If -i and -o arguments are not used, the standard input and standard output will be used.

./SamAnalyzer {arguments} -g -i -o -S (print SAM, CIGAR and alignment sequences in output) -b (input is Bis-Seq, default: normal DNA-seq) -s (use this argument if the reads are generated via BisSimul, or the read names include the true position in a similar way)

Here is a description about the SamAnalyzer results:

ReadName: name of read, as appears in FASTQ and/or SAM file Aligned: shows wether the read is aligned to the reference genome (1) or not (0) AlnChr: The chromosome to which the read is aligned, or NA if the read is not aligned AlnPos: The position in the chromosome to which the read is aligned AlnMismatch: The number of mismatches between the read sequence and alignment position AlnGapOpen: The number of gap intervals between the read and the alignment position. Any number of consecutive insertions in read or reference are considered as one gap interval. AlnGapExt: The total number of nucleotides extending the gaps. For an interval of N insertions, the gap extension number is N-1.

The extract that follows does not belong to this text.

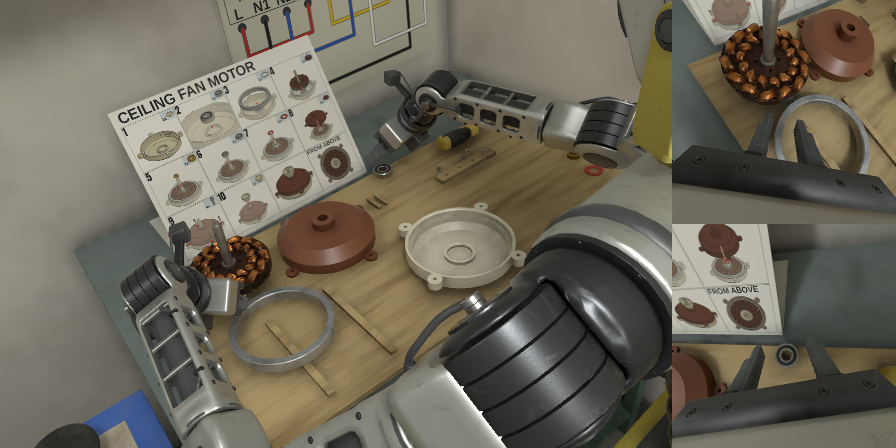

The following columns are reported if the reads are simulated using the read_simul of aryana: RealChr: The true chromosome from which the read is simulated RealPos: The true position in the chromosome from which the read is simulated RealMismatch: The number of mismatches between the true genomic sequence and the simulated read, possibly due to simulated SNPs or sequencing error

The following columns are added if -s argument is used: SamSeq: The nucleotide sequence reported in SAM file CIGAR: The CIGAR sequence reported in SAM file, that tells how AlnSeq: The genomic sequence to which the read is aligned (i.e. located in AlnChr,AlnPos)

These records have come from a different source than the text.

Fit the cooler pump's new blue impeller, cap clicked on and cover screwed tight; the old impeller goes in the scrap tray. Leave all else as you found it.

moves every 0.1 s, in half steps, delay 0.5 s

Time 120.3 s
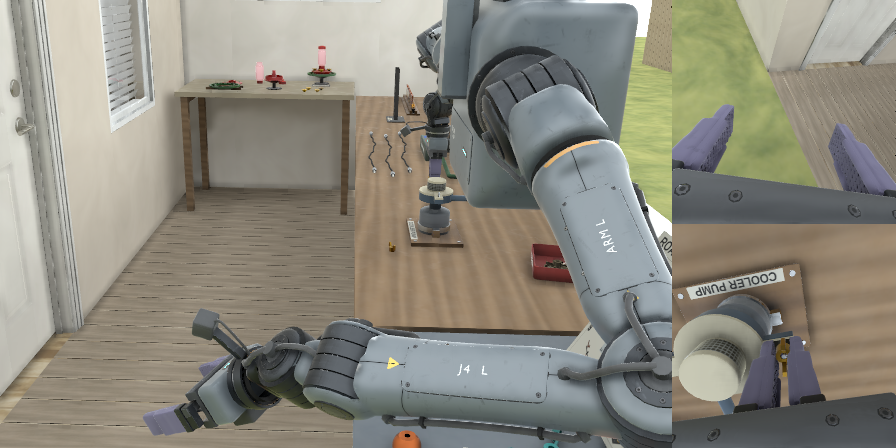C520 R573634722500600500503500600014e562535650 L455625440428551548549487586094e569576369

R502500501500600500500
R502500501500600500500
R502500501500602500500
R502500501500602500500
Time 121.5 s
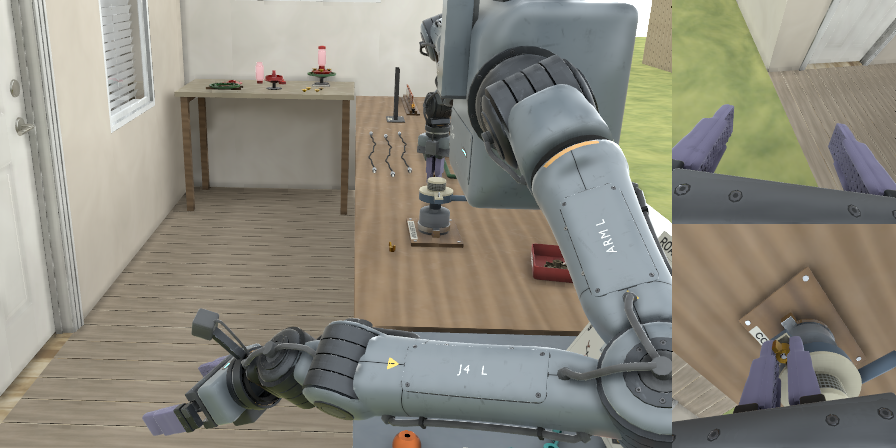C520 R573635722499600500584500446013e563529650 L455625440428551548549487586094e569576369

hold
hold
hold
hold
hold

The following columns are added if -s argument is used and the reads are simulated using read_simul: RealSeq: The genomic sequence from which the read is simulated

To find out how good each read is aligned we might use Aligned, AlnMismatch, AlnGapOpen and AlnGapExt columns. We can define a penalty, for instance Penalty = 5 * (AlnMismatch + AlnGapOpen) + 3 * AlnGapExt. This will make higher penalty for mismatches and start of the gaps, but lower penalty for gap extensions, since it's more likely for an opened gap to be extended.

A simpler approach would be just to consider AlnMismatch.